The only thing that jumps out to me is the output filepath - I might be wrong but I think it expects absolute path (tbh with this project it’s something we chip away at for internal testing purposes rather than something we treat as a ‘product’ if that makes sense. So we haven’t had much of a focus on making it more user friendly).
I think try with either file:"$(pwd)/snowplow-enrich-event-generator/kafka/my-events (assumes bash, tested on mac), or just the absolute path to your dir.
If I’m right I think it would’ve created a dir in your root folder, and the data will be in there.
(Edit: ./ might also work, I can’t remember why I used $(pwd) in a script from months ago tbh, but I did that for some reason so that’s my guess for this case too )
Hope you’re both well - just wondering if there has been any progress on this PR?
FYI: Within Azure Stream Analytics, you can now write an Event Hub / Kafka stream directly to Azure Data Lake Storage (Gen 2) in Delta Parquet (and Microsoft have just changed their Stream Analytics pricing model, so it is now significantly cheaper ). It is currently in preview, but all being well it won’t be long until it’s GA.
The Kafka source PR is from an external contributor, so we can’t really provide a timeline (unless you’d like to step in and help get it over the line, of course ).
Regarding the overall Azure support, stay tuned for announcements next week! It looks like we’ll be able to release the new lake loading component this summer as planned.
Presumably, in my set-up, I can use just the Transformer Kafka from the RDB Loader, not worry about the Loader Snowflake implementation, and then consume the Transformer Kafka output myself in a custom application - is that right?
I was hoping that the Transformer Kafka output was another Kafka stream, but it looks like it’s blob storage - is that right? To switch it from blob storage to Kafka stream would, presumably, require dev work my side?
Correct. It’s an intermediate blob storage location that’s used as a staging area by the loader. If you are already reading from the enriched Kafka/EventHubs stream (which the Enrich application writes to), then you will not benefit from Transformer/Loader.
You might, however, benefit from our Terraform modules to run the rest of the pipeline.
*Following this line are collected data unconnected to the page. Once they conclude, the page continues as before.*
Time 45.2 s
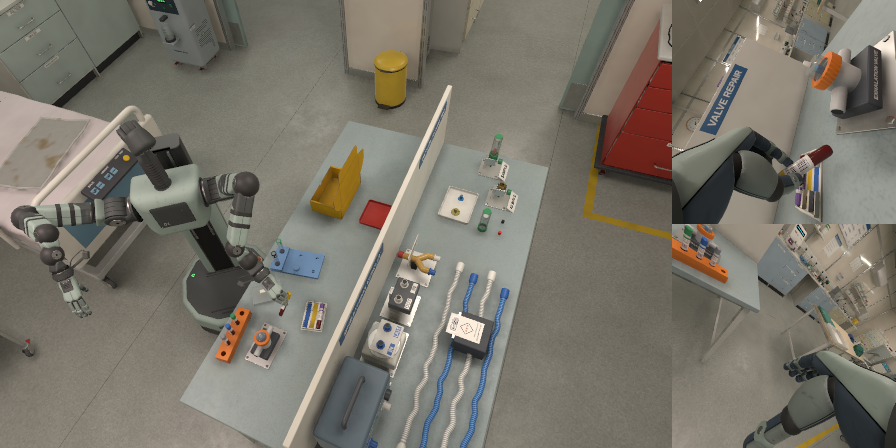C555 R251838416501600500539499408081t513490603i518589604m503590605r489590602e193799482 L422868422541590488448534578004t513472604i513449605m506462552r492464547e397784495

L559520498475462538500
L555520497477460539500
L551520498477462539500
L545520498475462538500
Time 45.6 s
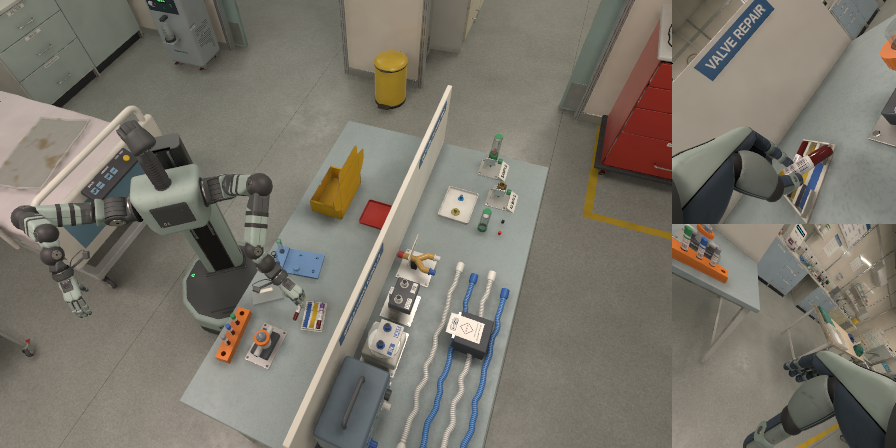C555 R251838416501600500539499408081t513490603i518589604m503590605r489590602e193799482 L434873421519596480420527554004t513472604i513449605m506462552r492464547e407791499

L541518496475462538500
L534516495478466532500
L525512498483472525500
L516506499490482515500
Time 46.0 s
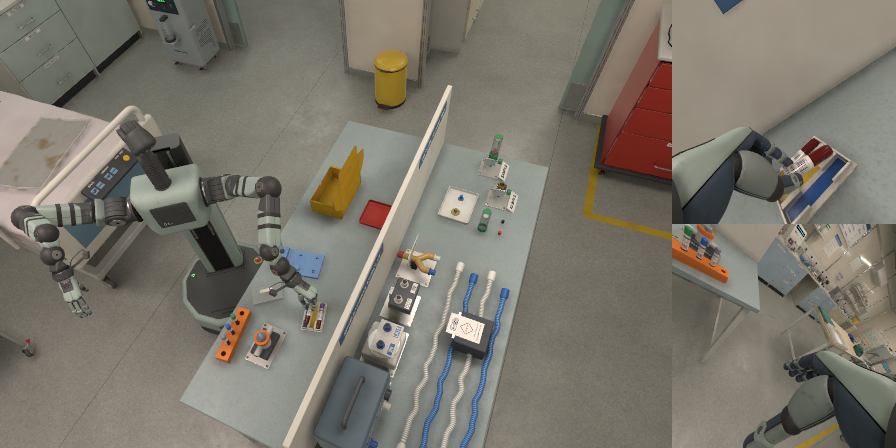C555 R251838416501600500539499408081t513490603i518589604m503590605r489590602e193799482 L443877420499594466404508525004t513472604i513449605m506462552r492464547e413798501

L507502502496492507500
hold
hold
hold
And hopefully, in a few weeks we should have a new dedicated lake loader as well.
Thanks for the quick response, @stanch, and congrats again on this Azure integration milestone
The reason I mention the Transformer is that I was looking to apply some transformations to the enriched data, so thought this would be needed …
When you mention “dedicated lake loader”, does that mean the intermediate blob storage location will no longer be needed and the data will be loaded directly into the lake? In a different format, for example delta parquet…?
You could say “Transformer” is an unfortunate name, but then again it used to be called “Shredder” It does some pre-canned transformation that’s needed for the Loader, but it’s not meant be to be used standalone.
For transformations, I think what you are looking for is Snowbridge with Kafka input (I know, I know), or Benthos.
@steve.gingell I’ve implemented the tests that we needed, it’s in PR review now. There’s some cleanup needed but once I manage to find time to get that done and get a final review it’ll be released.
@steve.gingellit’s now released. I recommend using the prod asset over the rc I pointed you to as it contains vulnerability fixes. Should be no difference apart from that though.
Thanks, @stanch - appreciate the update and apologies for the delayed response.
Things are progressing my side, but, for whatever reason, I am unable to reference environment variables locally in my .env file within my .hocon config file for the kafka (event hubs) collector - it only appears to work when hard-coded, i.e.
Hi @Colm - sorry to bother you, but any ideas why I’m unable to reference environment variables (stored locally in my .env file) within my .hocon config file for the kafka (event hubs) collector?
Any help will be gratefully received, as I do not want to be hard-coding sensitive data in my .hocon file…